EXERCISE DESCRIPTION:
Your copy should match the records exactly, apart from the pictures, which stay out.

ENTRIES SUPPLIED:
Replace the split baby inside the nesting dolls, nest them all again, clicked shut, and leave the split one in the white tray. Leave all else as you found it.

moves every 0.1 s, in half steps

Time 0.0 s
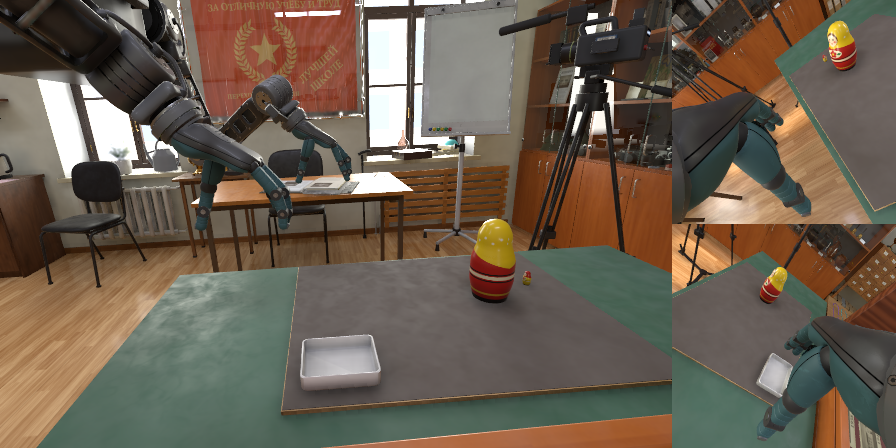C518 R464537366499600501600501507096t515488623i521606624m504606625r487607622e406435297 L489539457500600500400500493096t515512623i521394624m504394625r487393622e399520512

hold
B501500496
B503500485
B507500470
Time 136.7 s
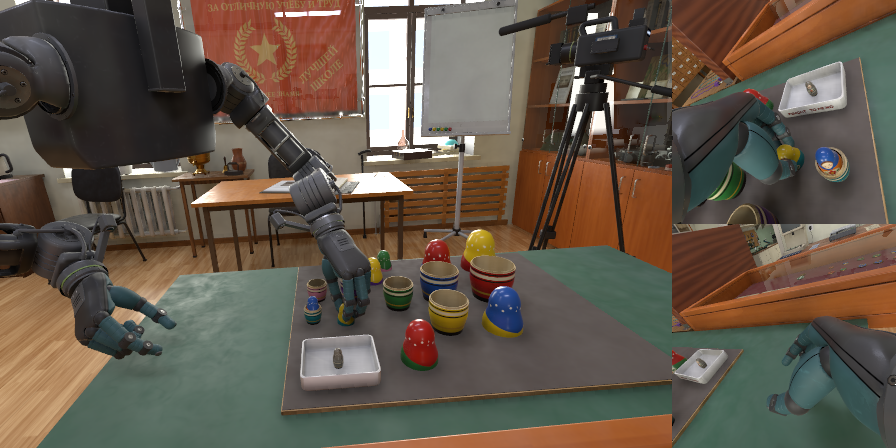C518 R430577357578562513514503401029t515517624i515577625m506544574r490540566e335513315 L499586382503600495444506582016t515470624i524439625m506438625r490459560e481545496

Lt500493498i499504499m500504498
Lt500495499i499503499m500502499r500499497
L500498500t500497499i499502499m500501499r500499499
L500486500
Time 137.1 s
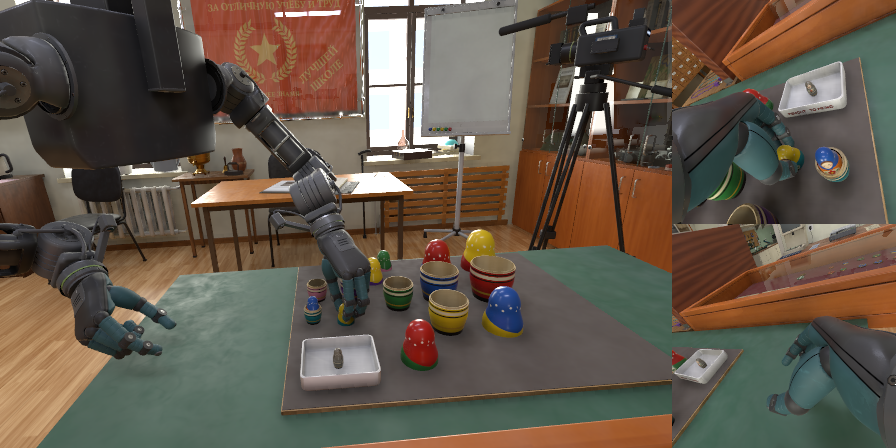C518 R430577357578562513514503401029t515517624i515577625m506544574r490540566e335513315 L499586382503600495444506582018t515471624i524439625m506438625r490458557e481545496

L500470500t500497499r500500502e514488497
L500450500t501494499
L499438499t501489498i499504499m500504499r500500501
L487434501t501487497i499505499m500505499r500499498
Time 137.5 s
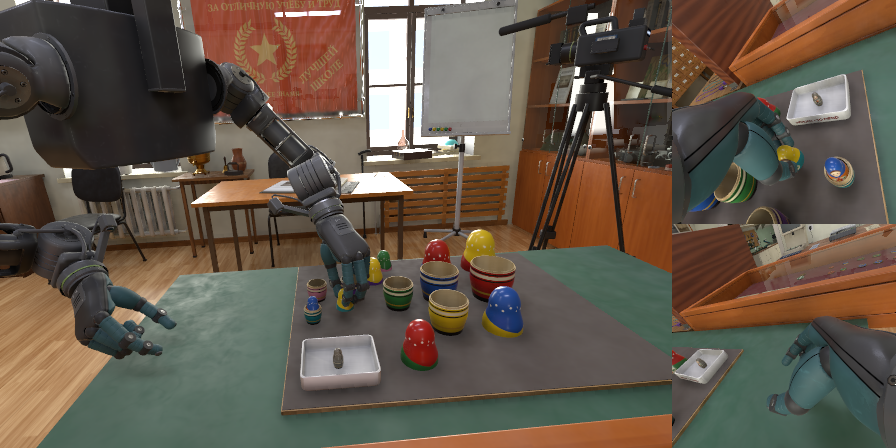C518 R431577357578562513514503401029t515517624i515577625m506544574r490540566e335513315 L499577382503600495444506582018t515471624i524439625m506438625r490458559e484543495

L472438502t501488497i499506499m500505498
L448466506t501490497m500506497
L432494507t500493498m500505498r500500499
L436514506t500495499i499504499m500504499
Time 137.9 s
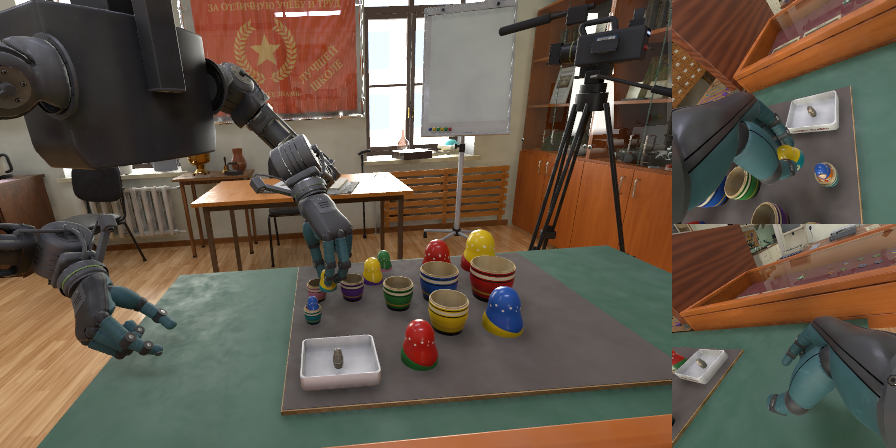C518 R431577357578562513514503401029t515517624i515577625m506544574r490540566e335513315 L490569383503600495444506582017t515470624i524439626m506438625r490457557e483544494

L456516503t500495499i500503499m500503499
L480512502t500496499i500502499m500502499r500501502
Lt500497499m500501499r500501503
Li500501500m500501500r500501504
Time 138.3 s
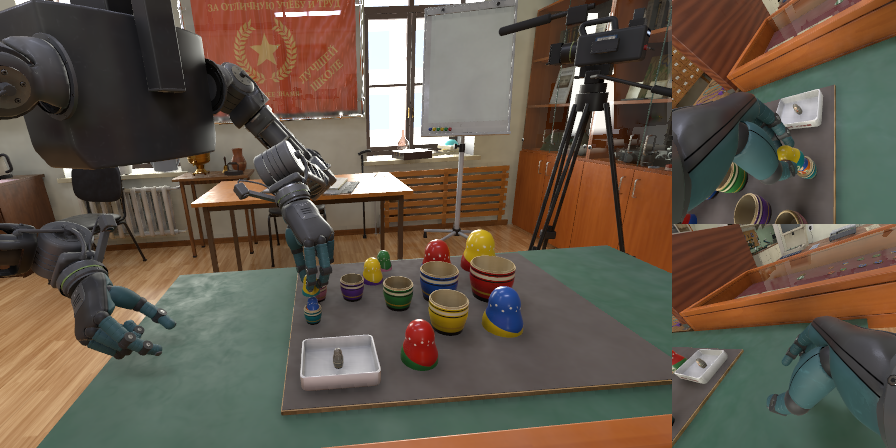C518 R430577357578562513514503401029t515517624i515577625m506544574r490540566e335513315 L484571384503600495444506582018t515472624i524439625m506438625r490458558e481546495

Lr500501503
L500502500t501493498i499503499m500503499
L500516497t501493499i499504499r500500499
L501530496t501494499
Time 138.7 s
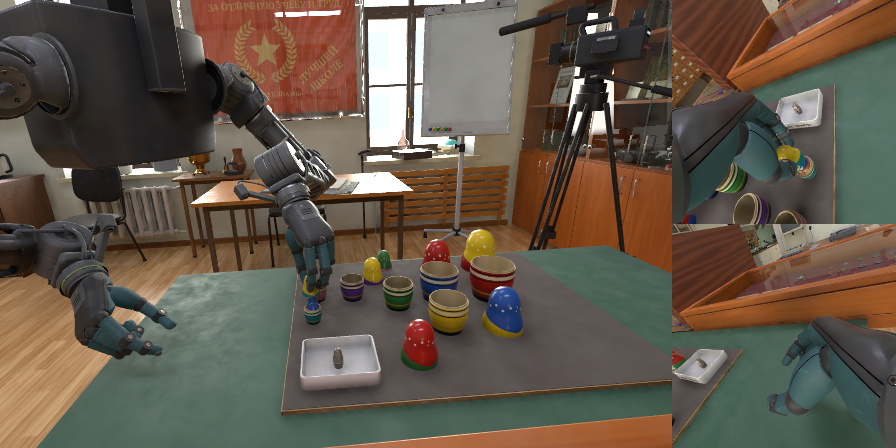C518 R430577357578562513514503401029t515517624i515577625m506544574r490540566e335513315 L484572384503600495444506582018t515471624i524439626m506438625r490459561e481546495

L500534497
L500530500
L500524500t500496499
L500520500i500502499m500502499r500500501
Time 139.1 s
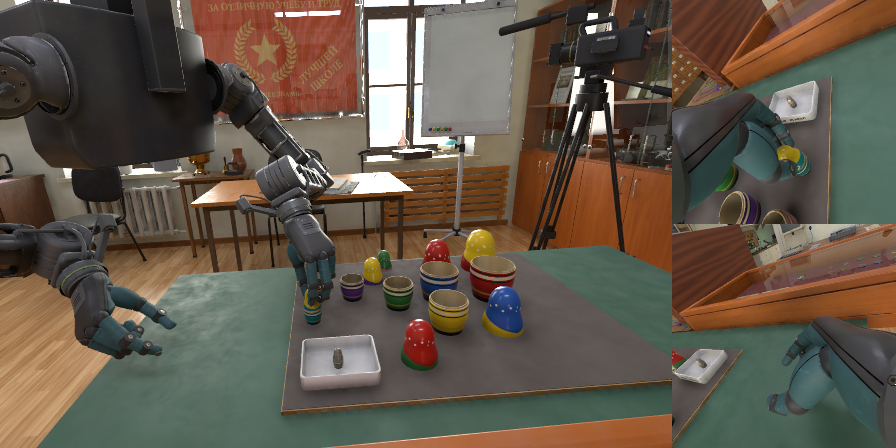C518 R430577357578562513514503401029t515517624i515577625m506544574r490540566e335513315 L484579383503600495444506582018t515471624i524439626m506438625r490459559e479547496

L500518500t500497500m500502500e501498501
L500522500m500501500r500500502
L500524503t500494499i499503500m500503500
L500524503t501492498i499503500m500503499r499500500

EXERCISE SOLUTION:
Replace the split baby inside the nesting dolls, nest them all again, clicked shut, and leave the split one in the white tray. Leave all else as you found it.

moves every 0.1 s, in half steps

Time 0.0 s
C518 R464537366499600501600501507096t515488623i521606624m504606625r487607622e406435297 L489539457500600500400500493096t515512623i521394624m504394625r487393622e399520512

hold
B501500496
B503500485
B507500470
Time 136.7 s
C518 R430577357578562513514503401029t515517624i515577625m506544574r490540566e335513315 L499586382503600495444506582016t515470624i524439625m506438625r490459560e481545496

Lt500493498i499504499m500504498
Lt500495499i499503499m500502499r500499497
L500498500t500497499i499502499m500501499r500499499
L500486500
Time 137.1 s
C518 R430577357578562513514503401029t515517624i515577625m506544574r490540566e335513315 L499586382503600495444506582018t515471624i524439625m506438625r490458557e481545496

L500470500t500497499r500500502e514488497
L500450500t501494499
L499438499t501489498i499504499m500504499r500500501
L487434501t501487497i499505499m500505499r500499498
Time 137.5 s
C518 R431577357578562513514503401029t515517624i515577625m506544574r490540566e335513315 L499577382503600495444506582018t515471624i524439625m506438625r490458559e484543495

L472438502t501488497i499506499m500505498
L448466506t501490497m500506497
L432494507t500493498m500505498r500500499
L436514506t500495499i499504499m500504499
Time 137.9 s
C518 R431577357578562513514503401029t515517624i515577625m506544574r490540566e335513315 L490569383503600495444506582017t515470624i524439626m506438625r490457557e483544494

L456516503t500495499i500503499m500503499
L480512502t500496499i500502499m500502499r500501502
Lt500497499m500501499r500501503
Li500501500m500501500r500501504
Time 138.3 s
C518 R430577357578562513514503401029t515517624i515577625m506544574r490540566e335513315 L484571384503600495444506582018t515472624i524439625m506438625r490458558e481546495

Lr500501503
L500502500t501493498i499503499m500503499
L500516497t501493499i499504499r500500499
L501530496t501494499
Time 138.7 s
C518 R430577357578562513514503401029t515517624i515577625m506544574r490540566e335513315 L484572384503600495444506582018t515471624i524439626m506438625r490459561e481546495

L500534497
L500530500
L500524500t500496499
L500520500i500502499m500502499r500500501
Time 139.1 s
C518 R430577357578562513514503401029t515517624i515577625m506544574r490540566e335513315 L484579383503600495444506582018t515471624i524439626m506438625r490459559e479547496

L500518500t500497500m500502500e501498501
L500522500m500501500r500500502
L500524503t500494499i499503500m500503500
L500524503t501492498i499503500m500503499r499500500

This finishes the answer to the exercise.